Amazingly enough, Bitcoin, known for its price volatility, has been ranging about the $3,800 price point within tight boundaries for all of 2019. Yes, it has dipped a bit and made a run over $4,200, but for this crypto heavyweight, settling into a tight trading range is, for want of a better word, peculiar. As Bitcoin hovers, all manner of opinions regarding its long-tern viability have surfaced in social media and the financial press. For Bitcoin haters like Warren Buffett, Jamie Dimon, and the rest of their Wall Street “posse”, the belief is simple – “Things will end badly.” Another set of investment gurus, however, is finding that a vast majority of their brethren believe in the inevitability of Bitcoin.
As some have already explained, the issue gets down to what is called the “store of value story” that can only gain credence as governments continue to borrow and inflate their respective money supplies:
Bitcoin’s scarcity leads to people wanting to hold it. This leads to price appreciation, which leads to others wanting to hold it. Bitcoin is the only asset on earth whose supply cannot be increased due to increased demand, making it the only asset where your holdings are not diluted. This is the store of value story, and over time the store of value story grows silently bit by bit.

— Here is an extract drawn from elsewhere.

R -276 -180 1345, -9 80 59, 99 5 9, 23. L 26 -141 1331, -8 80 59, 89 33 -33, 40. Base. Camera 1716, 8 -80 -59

Waren Buffett has never understood Bitcoin or why anyone would invest in it, but then Mr. Buffett has never professed to understand Gold, another commodity that, yes, many other investors have grown to cherish over the years as a store of value and hedge against inflation. Inevitability will always be linked to public awareness in the long run, and even though cryptocurrencies have barely been with us for a mere decade, one recent UK survey produced surprising results. 93% of those canvassed were aware of Bitcoin, although a single-digit amount actually confessed to understanding the medium. A full 20% of the survey group, however, saw Bitcoin as a long-term inevitability.
One investment insider is a good bit more optimistic. Chris Burniske, a partner with Placeholder Ventures and former head of ARK Invest’s crypto branch, recently took to Twitter to inform the world of his general findings. In his position, he comes in contact with a vast variety of investors and investment management types that freely share their thoughts on the crypto ecosphere. From his recent interactions, he has concluded:
So yes, the tech is still early and we have a long ways to go. But the way in which the ideas are lingering in peoples’ minds is a great long-term indicator for crypto.
Travis Kling, a Wall Street hotshot at TD Ameritrade and soon to be chief investment officer at Ikigai Investments, is also positive about the long-term prospects of BTC. His take on the current undercurrents: “Bitcoin will surpass everyone’s expectations and grow into a globally accepted financial framework that is decentralized, cheap, time-effective and immune to unnecessary external pressure.” He cited government ineptitude and its dependence on debt and such programs as quantitative easing as only improving upon the long-term equation for Bitcoin’s eventual ascendance.
Lastly, Anthony Pompliano, a partner with Morgan Creek Digital, has been a Bitcoin enthusiast for years and sees an even larger role for cryptos in the future. He believes that at some point, and it may take quite a bit of time, but he sees every commodity as having a digital token form. His tweets were succinct:
Every stock, bond, currency, and commodity will be tokenized. Owning equity in infrastructure companies is ideal. Bitcoin to the moon. That’s my thesis. Never changed.